Os municípios e juntas de freguesia no tempo da ditadura eram estruturas sem grande autonomia, financiamento e capacidade de realização. Não admira que uma das primeiras medidas dos novos autarcas em Santarém tenha sido instalar iluminação pública numa zona da cidade. As insuficiências na rede viária, abastecimento de água, saneamento básico ou recolha de lixo eram predominantes.

A colocação de iluminação no caminho que ligava o centro de Santarém ao Colégio Andaluz, onde hoje está a sede do Politécnico de Santarém, foi dos primeiros trabalhos a que deitou mãos a comissão administrativa que passou a gerir a Câmara de Santarém após a revolução de 25 de Abril de 1974. O caminho era de terra batida e não se falava sequer em alcatroar esse percurso que ligava a, hoje, populosa zona do Sacapeito ao centro da cidade.
Meio século depois tudo mudou. Nessa zona cresceu uma nova cidade e o poder local transformou-se de formiga em elefante. Em 1974, a Câmara de Santarém não tinha nos seus quadros técnicos, designadamente engenheiros, arquitectos ou juristas.
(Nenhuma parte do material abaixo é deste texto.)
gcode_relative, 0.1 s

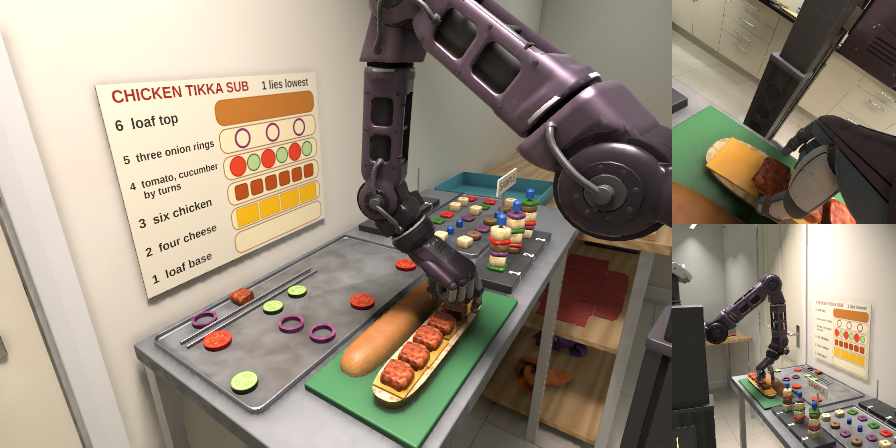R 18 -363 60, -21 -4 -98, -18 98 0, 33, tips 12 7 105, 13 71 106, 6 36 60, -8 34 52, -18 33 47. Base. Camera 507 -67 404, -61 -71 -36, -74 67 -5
O encarregado geral era uma espécie de figura todo-poderosa e o homem das obras e licenças, os profissionais liberais que tinham avenças com a câmara para dar os seus pareceres. O advogado Leonardo Ribeiro de Almeida, que viria ser presidente da Assembleia da República, ia uma vez por semana à câmara como consultor.
Este cenário foi retratado por um homem que viveu nesses dois mundos. Raul Violante, então um jovem licenciado em Finanças que era professor no Liceu de Santarém enquanto esperava que o chamassem para a tropa, foi um dos elementos da primeira comissão administrativa da Câmara de Santarém no pós-revolução. Contava 24 anos e tinha como líder o carismático farmacêutico Francisco Pereira Viegas, pai do actor Mário Viegas. Mais tarde, na segunda metade da década de 1990, Raul Violante foi vereador na Câmara de Santarém e hoje é presidente da Junta de Freguesia de Pernes, eleito pelo PS.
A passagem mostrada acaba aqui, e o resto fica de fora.